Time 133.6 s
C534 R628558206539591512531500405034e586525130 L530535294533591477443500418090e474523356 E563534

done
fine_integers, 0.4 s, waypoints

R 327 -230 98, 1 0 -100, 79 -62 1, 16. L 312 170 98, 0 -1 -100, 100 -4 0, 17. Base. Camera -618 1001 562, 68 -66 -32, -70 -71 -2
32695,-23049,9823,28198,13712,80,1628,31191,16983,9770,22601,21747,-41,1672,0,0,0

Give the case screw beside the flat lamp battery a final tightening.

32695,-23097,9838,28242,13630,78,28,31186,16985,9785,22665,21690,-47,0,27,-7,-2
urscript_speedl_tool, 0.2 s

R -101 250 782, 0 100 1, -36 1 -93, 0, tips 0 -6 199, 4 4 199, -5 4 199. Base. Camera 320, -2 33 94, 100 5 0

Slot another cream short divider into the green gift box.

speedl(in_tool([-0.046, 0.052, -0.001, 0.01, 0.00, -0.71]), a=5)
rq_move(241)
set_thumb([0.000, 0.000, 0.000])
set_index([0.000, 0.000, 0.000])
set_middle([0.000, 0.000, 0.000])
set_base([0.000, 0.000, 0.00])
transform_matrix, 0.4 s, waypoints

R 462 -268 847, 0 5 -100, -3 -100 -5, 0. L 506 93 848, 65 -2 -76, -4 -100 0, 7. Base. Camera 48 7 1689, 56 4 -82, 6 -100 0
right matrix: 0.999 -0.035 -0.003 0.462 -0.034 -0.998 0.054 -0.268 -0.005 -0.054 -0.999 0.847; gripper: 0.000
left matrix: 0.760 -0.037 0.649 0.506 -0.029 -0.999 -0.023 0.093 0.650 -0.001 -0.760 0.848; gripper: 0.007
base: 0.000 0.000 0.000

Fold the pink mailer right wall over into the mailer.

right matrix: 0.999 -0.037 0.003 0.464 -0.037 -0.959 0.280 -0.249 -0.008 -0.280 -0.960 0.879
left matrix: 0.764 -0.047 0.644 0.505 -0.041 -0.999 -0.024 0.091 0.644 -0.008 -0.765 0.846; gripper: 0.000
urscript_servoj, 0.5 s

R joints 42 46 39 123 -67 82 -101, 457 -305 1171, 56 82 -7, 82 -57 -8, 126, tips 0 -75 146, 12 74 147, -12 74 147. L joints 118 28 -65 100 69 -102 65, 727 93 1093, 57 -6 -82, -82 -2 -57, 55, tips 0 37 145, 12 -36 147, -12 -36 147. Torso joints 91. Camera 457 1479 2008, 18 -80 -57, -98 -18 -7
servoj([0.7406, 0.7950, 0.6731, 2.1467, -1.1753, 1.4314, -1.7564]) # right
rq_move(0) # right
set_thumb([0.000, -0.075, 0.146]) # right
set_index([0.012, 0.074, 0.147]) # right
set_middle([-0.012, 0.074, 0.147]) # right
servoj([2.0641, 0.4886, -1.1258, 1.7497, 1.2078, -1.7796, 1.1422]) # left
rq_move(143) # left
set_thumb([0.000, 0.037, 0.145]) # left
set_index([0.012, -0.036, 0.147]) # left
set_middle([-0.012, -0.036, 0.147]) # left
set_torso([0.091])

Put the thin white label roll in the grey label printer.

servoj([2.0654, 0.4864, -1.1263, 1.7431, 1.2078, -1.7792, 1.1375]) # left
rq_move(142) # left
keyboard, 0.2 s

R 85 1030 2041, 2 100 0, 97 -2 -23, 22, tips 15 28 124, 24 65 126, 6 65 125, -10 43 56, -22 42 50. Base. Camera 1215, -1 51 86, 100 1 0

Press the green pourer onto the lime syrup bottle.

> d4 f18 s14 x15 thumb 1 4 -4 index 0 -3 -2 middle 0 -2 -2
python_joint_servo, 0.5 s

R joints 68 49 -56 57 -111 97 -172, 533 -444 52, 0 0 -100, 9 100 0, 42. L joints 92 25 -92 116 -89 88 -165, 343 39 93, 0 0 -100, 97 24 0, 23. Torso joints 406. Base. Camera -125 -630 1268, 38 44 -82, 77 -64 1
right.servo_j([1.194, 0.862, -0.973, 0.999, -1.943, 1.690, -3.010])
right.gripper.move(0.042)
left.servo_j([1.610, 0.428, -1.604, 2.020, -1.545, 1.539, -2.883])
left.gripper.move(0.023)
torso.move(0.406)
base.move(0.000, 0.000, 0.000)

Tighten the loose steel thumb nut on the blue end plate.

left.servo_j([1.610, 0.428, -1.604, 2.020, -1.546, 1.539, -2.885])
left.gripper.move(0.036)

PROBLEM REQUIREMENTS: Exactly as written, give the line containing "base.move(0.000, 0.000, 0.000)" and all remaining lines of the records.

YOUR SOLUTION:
base.move(0.000, 0.000, 0.000)

Tighten the loose steel thumb nut on the blue end plate.

left.servo_j([1.610, 0.428, -1.604, 2.020, -1.546, 1.539, -2.885])
left.gripper.move(0.036)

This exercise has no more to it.